Ok, yeah then it seems that VMware does not free up that space. I'd ask in a VMware forum, since they seem to support unmap/fstrim support, but it seems not to work entirly? Fstrim works fine on KVM/Proxmox and other virtualization environment, so it seems something VMware related.
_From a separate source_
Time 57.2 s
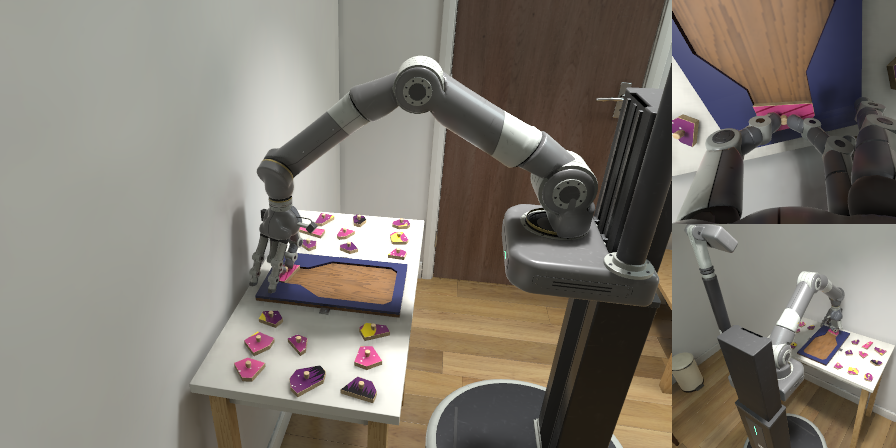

bartgrefte commented 2 years ago

@agners Sorry for the delay, been a busy week. Just opened a topic on VMWare's forum: https://communities.vmware.com/t5/VMware-Workstation-Pro/disk-size-is-not-dynamically-shrinking/m-p/2881580#M172880 Now let's hope someone can figure this out.

bartgrefte commented 2 years ago

@agners Late update (put this aside for a while) and finally some progress :)

The VMDK has shrunk from 13.5GB to 6.9GB by doing cat /dev/zero > zero.fill;sync;sleep 1;sync;rm -f zero.fill, followed by vmware-vdiskmanager -k "C:\Users\Bart\Documents\Virtual Machines\Home Assistant OS 64-bit\haos_ova-6.2.vmdk" after I shutdown the VM.

So.... since that works, any idea why the build in method doesn't seem to do what it's supposed to in VMware Workstation?

agners commented 2 years ago

Moderator wila says at the above mentioned thread:

Whereas fstrim only works for virtual disks that support the discard command.

So I think it should work with fstrim, especially with SCSI disks. Maybe it did not work initially (before SCSI or disk.scsiUnmapAllowed was set)? Since trim is incremental, it could be that whatever blocks have been written before those changes did not got freed up until you zero'ed out and deleted the blocks explicitly with above method.